9. 4-Day Hybrid Split
This 4 day split is a modification of the classic upper/lower split and the push/pull/leg split schedule. A sample schedule might look like this:

- Day 1: Upper body (push)
- Day 2: Lower body (legs)
- Day 3: Rest or cardio
- Day 4: Upper body (pull)
- Day 5: Repeat upper/lower split
- Day 6: Rest

Each of the routines in this tome are designed to develop muscles of the upper body and lower body in equal measure.

10. 6-Day Beginner Split
In the next part of this article, I present a 6-day beginner split suitable for those who seek to establish a weekly training rhythm. A typical workout plan may include:

- Day 1: Chest and triceps
- Day 2: Back and biceps
- Day 3: Legs and calves
- Day 4: Shoulders and abs
- Day 5: Repeat chest and triceps
- Day 6: Repeat back and biceps
- Day 7: Rest

11. 3-Day Workhorse Split
If you want a tough workout schedule then it’s in the 3 day workhorse split and it is perfect for the tough guys out there. It calls for a split in which the major body parts muscles are worked on at least two times every week in order to cater for their growth to the entire extent. A sample routine may look like this:

- Day 1: Bench press, squats and Dead lifts
- Day 2: Rest or cardio
- Day 3: Repeat bench press, squats and deadlift & more
- Day 4: Rest
- Day 5: Repeat 3-day workhorse split

12. 5-Day CrossFit Split
If you are a fan of a heavy workout and a rich training schedule then this 5-day CrossFit split will fit you perfectly.

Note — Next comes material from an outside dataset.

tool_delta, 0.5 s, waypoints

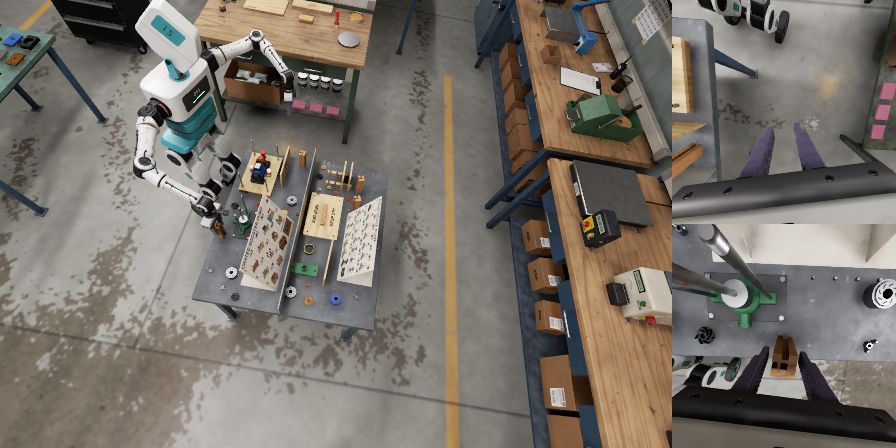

A sample routine might include:

- Day 1: Full-body CrossFit workout
- Day 2: Light exercise or active rest (rest).
- Day 3: Full-body CrossFit workout
- Day 4: Rest
- Day 5: Repeater Full body Cross Fit exercise
- Day 6: Rest
- Day 7: Repeat 5-day CrossFit split


Therefore, an advance split training program of your choice is likely to change your entire outlook towards fitness and development in equal proportions.
No matter if you are into full body workouts or body part training, these twelve cutting edge split training programs provide numerous ways we can improve our training in the year 2023 and beyond.
So, buckle up and be prepared for the time to work out beyond what you’ve been traditionally used to share your body as never before!